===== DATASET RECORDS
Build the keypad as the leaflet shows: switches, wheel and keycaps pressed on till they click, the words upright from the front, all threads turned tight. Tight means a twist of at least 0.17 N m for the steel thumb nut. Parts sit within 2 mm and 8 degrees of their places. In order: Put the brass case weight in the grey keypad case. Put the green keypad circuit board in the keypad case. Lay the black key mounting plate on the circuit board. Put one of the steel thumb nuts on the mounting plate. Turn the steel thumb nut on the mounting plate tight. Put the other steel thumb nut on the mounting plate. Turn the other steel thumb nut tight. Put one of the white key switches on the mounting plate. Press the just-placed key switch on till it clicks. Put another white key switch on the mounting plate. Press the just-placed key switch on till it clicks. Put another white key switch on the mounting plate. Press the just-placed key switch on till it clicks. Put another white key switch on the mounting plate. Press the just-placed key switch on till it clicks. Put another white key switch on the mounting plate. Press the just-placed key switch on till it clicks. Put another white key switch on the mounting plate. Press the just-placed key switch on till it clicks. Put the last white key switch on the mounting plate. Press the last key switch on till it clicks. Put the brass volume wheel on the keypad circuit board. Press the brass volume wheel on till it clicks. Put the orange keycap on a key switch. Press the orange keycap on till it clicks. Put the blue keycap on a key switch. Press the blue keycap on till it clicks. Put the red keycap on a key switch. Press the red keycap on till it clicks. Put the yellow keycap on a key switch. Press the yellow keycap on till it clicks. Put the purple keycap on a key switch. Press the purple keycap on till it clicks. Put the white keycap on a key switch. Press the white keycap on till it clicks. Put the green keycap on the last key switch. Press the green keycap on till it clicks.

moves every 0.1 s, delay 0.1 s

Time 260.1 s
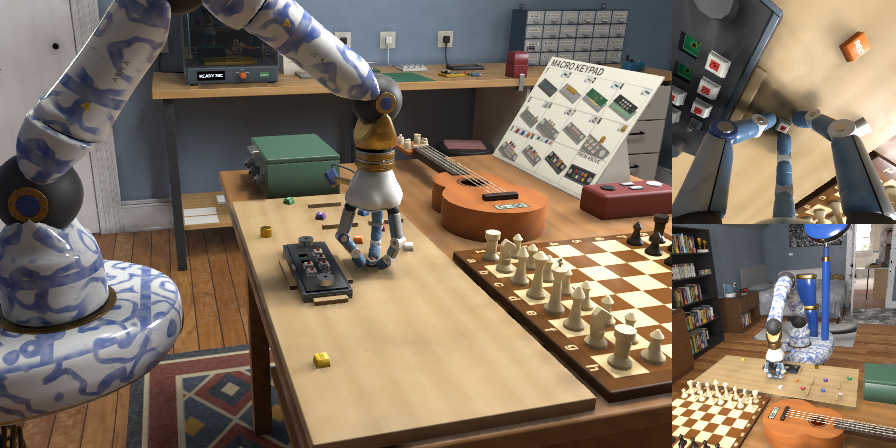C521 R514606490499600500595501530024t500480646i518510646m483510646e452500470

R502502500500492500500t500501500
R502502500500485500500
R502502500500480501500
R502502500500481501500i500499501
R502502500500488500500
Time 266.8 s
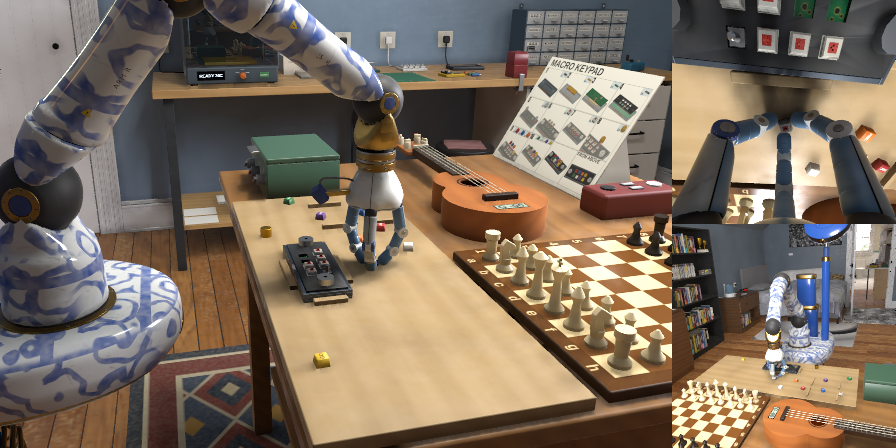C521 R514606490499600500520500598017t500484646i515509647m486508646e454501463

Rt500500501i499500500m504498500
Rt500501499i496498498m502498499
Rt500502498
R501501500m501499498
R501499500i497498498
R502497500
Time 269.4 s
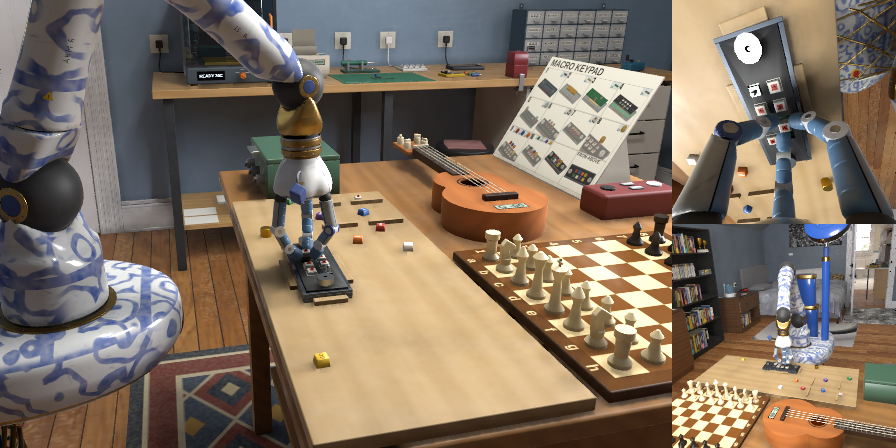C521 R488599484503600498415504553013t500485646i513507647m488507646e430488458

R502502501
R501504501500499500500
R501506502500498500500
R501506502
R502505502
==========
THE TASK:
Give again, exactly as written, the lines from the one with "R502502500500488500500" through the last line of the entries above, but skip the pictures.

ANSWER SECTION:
R502502500500488500500
Time 266.8 s
C521 R514606490499600500520500598017t500484646i515509647m486508646e454501463

Rt500500501i499500500m504498500
Rt500501499i496498498m502498499
Rt500502498
R501501500m501499498
R501499500i497498498
R502497500
Time 269.4 s
C521 R488599484503600498415504553013t500485646i513507647m488507646e430488458

R502502501
R501504501500499500500
R501506502500498500500
R501506502
R502505502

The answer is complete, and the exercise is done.